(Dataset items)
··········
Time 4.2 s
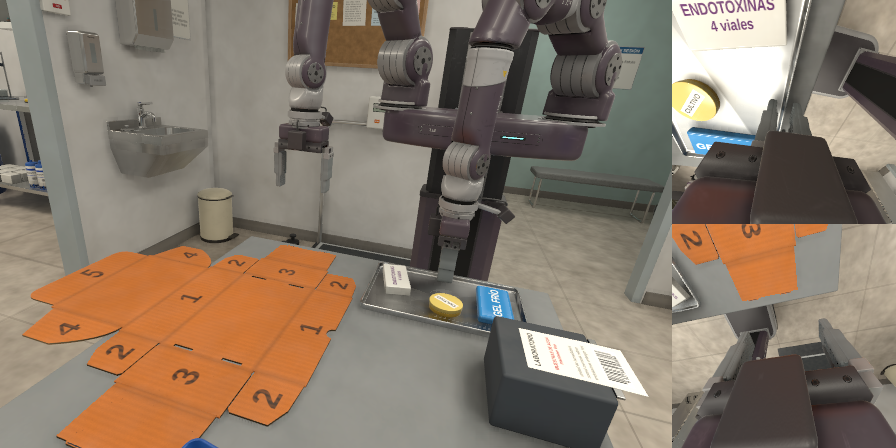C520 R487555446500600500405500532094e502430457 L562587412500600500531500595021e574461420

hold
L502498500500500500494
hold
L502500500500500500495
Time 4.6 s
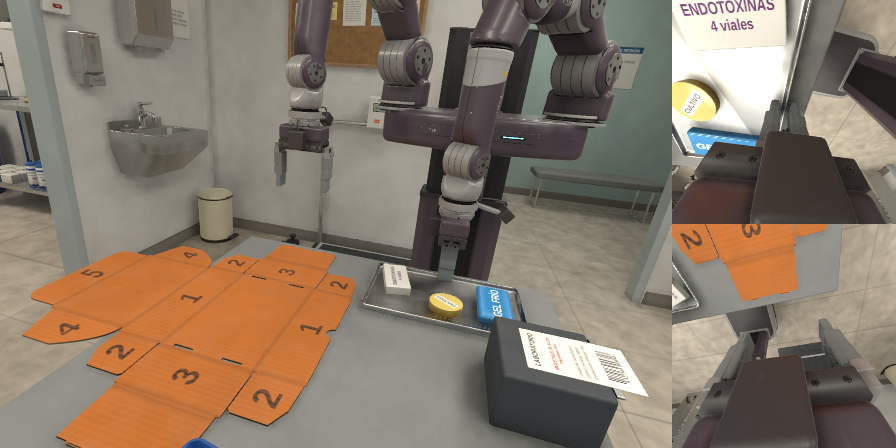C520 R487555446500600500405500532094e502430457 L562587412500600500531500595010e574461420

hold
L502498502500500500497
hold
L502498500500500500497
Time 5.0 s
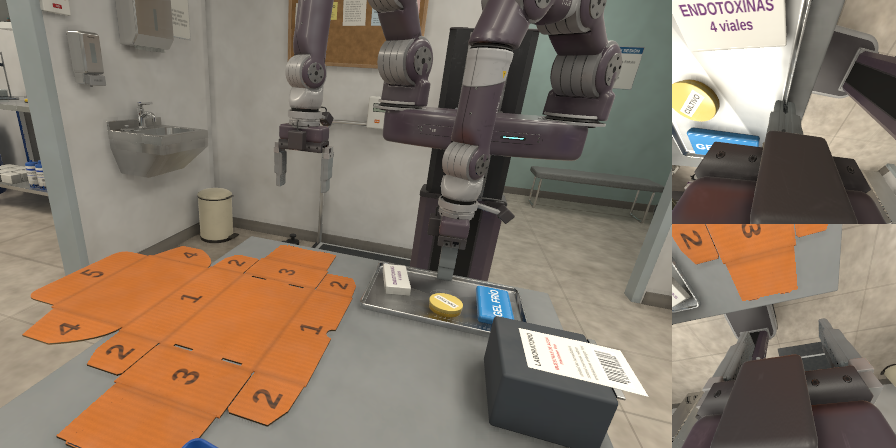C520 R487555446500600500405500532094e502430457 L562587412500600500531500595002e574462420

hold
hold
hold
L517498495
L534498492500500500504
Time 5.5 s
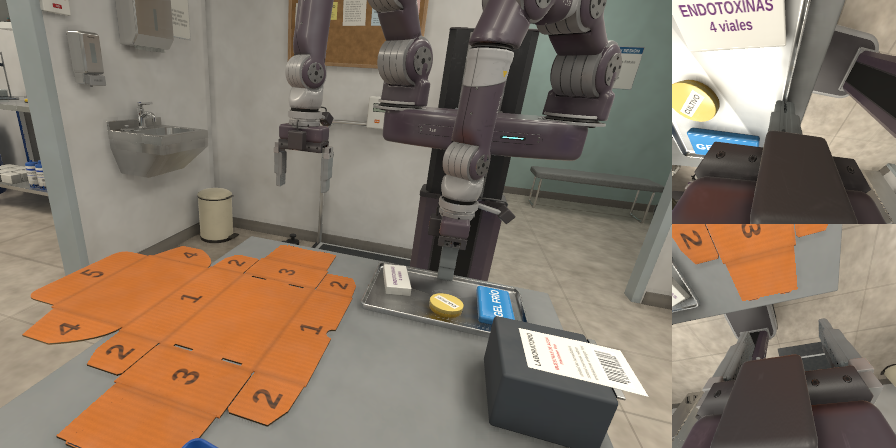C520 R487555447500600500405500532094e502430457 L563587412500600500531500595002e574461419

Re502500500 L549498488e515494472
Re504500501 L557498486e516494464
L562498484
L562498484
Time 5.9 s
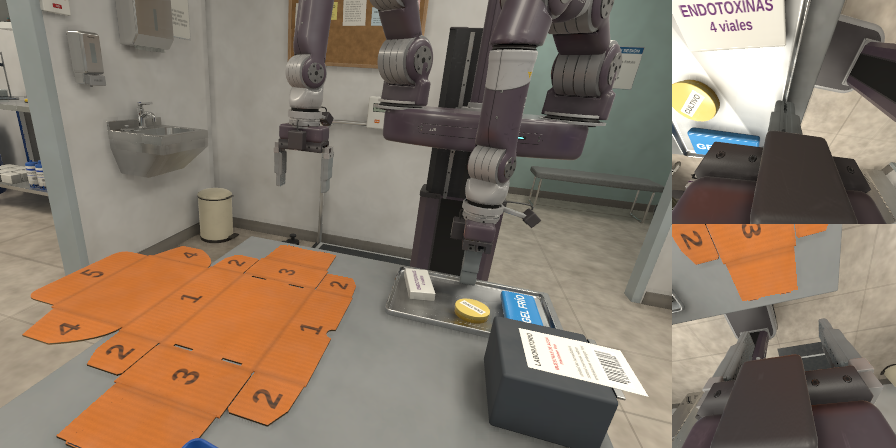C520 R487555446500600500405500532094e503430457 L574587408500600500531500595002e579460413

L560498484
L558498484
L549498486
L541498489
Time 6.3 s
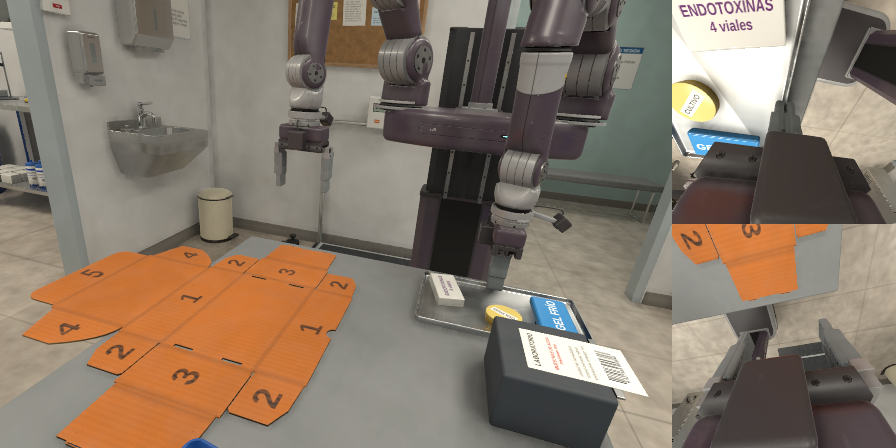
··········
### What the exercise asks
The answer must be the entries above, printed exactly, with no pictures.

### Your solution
Time 4.2 s
C520 R487555446500600500405500532094e502430457 L562587412500600500531500595021e574461420

hold
L502498500500500500494
hold
L502500500500500500495
Time 4.6 s
C520 R487555446500600500405500532094e502430457 L562587412500600500531500595010e574461420

hold
L502498502500500500497
hold
L502498500500500500497
Time 5.0 s
C520 R487555446500600500405500532094e502430457 L562587412500600500531500595002e574462420

hold
hold
hold
L517498495
L534498492500500500504
Time 5.5 s
C520 R487555447500600500405500532094e502430457 L563587412500600500531500595002e574461419

Re502500500 L549498488e515494472
Re504500501 L557498486e516494464
L562498484
L562498484
Time 5.9 s
C520 R487555446500600500405500532094e503430457 L574587408500600500531500595002e579460413

L560498484
L558498484
L549498486
L541498489
Time 6.3 s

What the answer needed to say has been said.